Au FOMU (Fotomuseum) d’Anvers s’achève l’exposition « ‘Om/Mother », fruit d’un travail de la photographe Barbara Debeuckelaere avec près de cinquante femmes issues de 8 familles palestiniennes. À l’aide d’appareils photo analogiques, elles ont documenté leur quotidien à Tel Rumeida, un quartier de Hébron, en Cisjordanie occupée. Rencontre.

Ces images imparfaites, authentiques, vivantes, traduisent à la fois la chaleur du foyer et la fragilité de la vie sous occupation. Comme le résume l’auteure du projet : « La caméra est la seule arme des Palestiniens, pour montrer au monde ce qui se passe. »
Présentée en Belgique, mais aussi en Cisjordanie et bientôt en Italie, l’exposition s’accompagne d’un livre publié par The Eriskay Connection. Les bénéfices de ventes sont reversés à la communauté.

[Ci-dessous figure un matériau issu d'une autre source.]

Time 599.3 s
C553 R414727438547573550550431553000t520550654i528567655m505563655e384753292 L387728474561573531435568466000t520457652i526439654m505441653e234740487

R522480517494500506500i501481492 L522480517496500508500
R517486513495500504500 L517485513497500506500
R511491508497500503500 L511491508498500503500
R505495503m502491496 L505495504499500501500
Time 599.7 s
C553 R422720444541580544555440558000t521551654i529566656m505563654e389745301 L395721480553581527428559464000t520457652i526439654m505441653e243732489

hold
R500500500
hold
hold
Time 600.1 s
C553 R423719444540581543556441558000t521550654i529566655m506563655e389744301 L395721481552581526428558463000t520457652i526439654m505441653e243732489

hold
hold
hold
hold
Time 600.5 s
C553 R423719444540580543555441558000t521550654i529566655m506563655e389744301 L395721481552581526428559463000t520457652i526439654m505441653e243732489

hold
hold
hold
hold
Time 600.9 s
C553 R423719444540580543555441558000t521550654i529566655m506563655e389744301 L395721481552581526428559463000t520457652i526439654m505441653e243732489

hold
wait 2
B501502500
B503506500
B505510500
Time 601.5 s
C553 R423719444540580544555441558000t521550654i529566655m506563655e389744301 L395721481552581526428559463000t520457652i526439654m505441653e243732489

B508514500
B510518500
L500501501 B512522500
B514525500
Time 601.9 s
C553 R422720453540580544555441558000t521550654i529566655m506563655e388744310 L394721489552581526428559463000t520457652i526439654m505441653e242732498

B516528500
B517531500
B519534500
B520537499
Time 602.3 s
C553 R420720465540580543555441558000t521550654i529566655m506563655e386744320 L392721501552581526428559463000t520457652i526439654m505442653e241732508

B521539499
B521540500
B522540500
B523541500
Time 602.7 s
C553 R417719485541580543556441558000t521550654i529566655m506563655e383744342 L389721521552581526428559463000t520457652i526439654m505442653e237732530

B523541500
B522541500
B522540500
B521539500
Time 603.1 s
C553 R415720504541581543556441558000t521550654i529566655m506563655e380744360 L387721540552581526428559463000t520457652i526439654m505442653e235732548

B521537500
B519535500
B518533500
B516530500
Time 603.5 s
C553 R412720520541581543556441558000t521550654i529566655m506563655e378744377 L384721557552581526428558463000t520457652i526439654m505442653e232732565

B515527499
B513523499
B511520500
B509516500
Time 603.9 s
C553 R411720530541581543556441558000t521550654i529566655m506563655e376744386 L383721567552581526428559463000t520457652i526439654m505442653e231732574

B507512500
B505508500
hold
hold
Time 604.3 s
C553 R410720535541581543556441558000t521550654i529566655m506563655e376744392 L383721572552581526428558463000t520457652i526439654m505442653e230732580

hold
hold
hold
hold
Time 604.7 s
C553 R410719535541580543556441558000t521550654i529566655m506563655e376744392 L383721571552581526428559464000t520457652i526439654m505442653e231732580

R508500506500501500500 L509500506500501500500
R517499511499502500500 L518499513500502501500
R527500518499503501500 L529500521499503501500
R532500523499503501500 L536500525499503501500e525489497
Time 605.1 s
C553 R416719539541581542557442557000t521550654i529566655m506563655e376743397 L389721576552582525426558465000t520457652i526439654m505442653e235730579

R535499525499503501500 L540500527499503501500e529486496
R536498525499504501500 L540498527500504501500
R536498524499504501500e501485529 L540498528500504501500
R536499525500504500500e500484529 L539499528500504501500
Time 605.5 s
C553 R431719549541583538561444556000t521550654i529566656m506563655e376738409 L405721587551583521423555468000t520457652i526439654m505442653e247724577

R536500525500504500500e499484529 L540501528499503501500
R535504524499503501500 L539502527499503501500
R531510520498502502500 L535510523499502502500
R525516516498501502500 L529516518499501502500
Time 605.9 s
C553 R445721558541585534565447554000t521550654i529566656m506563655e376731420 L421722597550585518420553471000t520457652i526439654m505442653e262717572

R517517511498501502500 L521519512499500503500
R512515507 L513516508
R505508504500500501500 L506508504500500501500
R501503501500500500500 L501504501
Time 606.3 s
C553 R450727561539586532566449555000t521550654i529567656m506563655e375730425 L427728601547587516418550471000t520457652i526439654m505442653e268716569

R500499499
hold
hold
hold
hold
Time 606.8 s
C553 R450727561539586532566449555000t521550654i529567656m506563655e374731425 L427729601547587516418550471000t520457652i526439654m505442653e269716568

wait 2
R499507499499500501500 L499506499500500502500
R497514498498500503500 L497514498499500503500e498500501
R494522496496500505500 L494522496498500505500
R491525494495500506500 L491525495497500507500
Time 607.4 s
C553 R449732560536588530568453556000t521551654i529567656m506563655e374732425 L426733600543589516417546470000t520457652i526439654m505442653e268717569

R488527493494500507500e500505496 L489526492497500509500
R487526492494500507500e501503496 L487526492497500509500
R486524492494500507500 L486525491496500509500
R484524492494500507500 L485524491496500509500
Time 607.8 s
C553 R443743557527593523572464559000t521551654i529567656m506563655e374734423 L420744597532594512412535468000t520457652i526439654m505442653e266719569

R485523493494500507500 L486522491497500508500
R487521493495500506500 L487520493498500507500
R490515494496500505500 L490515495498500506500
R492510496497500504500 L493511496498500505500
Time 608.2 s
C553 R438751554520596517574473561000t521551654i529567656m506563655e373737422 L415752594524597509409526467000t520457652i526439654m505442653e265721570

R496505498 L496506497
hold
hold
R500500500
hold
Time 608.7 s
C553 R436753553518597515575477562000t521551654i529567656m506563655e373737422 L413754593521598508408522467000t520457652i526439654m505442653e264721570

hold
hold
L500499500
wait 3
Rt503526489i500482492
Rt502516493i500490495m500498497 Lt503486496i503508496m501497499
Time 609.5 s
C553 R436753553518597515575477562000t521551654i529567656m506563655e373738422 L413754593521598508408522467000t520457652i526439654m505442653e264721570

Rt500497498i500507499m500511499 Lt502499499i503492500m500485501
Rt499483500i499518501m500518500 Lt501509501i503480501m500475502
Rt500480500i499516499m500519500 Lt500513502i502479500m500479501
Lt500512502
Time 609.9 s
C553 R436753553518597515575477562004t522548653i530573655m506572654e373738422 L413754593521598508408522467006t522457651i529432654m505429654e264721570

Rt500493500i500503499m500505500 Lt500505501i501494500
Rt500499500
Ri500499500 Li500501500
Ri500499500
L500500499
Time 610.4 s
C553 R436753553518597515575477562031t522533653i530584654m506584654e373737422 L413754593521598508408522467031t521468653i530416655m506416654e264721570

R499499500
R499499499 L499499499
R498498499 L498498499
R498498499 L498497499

À l’occasion du festival Manifiesta, deux participantes au projet – Horeya Doufesh, 54 ans, surnommée « Om Wisam », et Nidaa Abu Heikal, 21 ans – sont venues témoigner en Belgique, invitées par le collectif artistique SOS Gaza dans le cadre de son projet J’accuse. L’occasion d’entendre ce qu’est, aujourd’hui, le quotidien des familles palestiniennes en Cisjordanie.
« Nous vivons isolés, minute après minute »
« Je m’appelle Nidaa Abu Heikal, je vis à Tel Rumeida, au cœur de Hébron, qui est sous contrôle militaire israélien. Pour rentrer chez nous, nous devons passer des checkpoints. Nous manquons de tout : pas de services, pas d’ambulances autorisées, même en cas d’urgence. Depuis 1967, nous subissons l’occupation et les colonies. »
Om Wisam confirme. Les privations, l’isolement sont monnaie courante. « Nos proches n’ont pas le droit de venir nous voir. Nous nous sentons isolés, à chaque minute, chaque seconde. Récemment, à cinq heures du matin, des soldats ont fait irruption chez moi pour tout filmer. Pourquoi ? Nous avons peur que le même sort nous soit réservé qu’aux habitants de Jénine, qui ont été expulsés de leurs maisons. »
Harcèlement et violences
Les deux femmes décrivent un quotidien fait de harcèlement et d’agressions : « Les colons et les soldats nous jettent des pierres, des bouteilles, nous agressent physiquement ou tirent parfois sur des jeunes. Après le 7 octobre, tout s’est encore aggravé », explique Nidaa.
« Nous n’avons pas le droit de circuler en voiture », poursuit Om Wisam. « Même les personnes âgées ou malades doivent tout transporter sur leur dos. » Une persécution au quotidien, qui comprend évidemment une arme récurrente contre les femmes : le harcèlement sexuel. « Aux checkpoints, les soldats nous humilient. Ils nous forcent à enlever nos vestes, ils insultent les jeunes filles et les harcèlent sexuellement ».
« Racontez notre histoire! »
Malgré ces violences, leur message reste porteur d’espoir et de solidarité : « Nous, Palestiniens, sommes forts, nous continuerons à résister. Mais vous, en Europe, vous pouvez nous aider. Boycottez les produits israéliens, participez aux manifestations, poussez vos gouvernements à rompre avec Israël », appelle Nidaa.
Et une demande, aussi: celle de porter la voix des Palestinien.nes, sans cesse. « Nous sommes résilients et notre foi est grande. Mais vous pouvez aussi venir en Palestine, à Hébron, voir de vos propres yeux ce que nous vivons. Créez des projets artistiques comme Om/Mother, parlez de nous, racontez notre histoire ! », conclut Horeya. Par l’art comme par la parole, ces femmes transforment leur vie sous occupation en acte de résistance. Om/Mother devient ainsi bien plus qu’une exposition : c’est un espace où le regard et la voix des Palestiniennes interpellent le monde entier.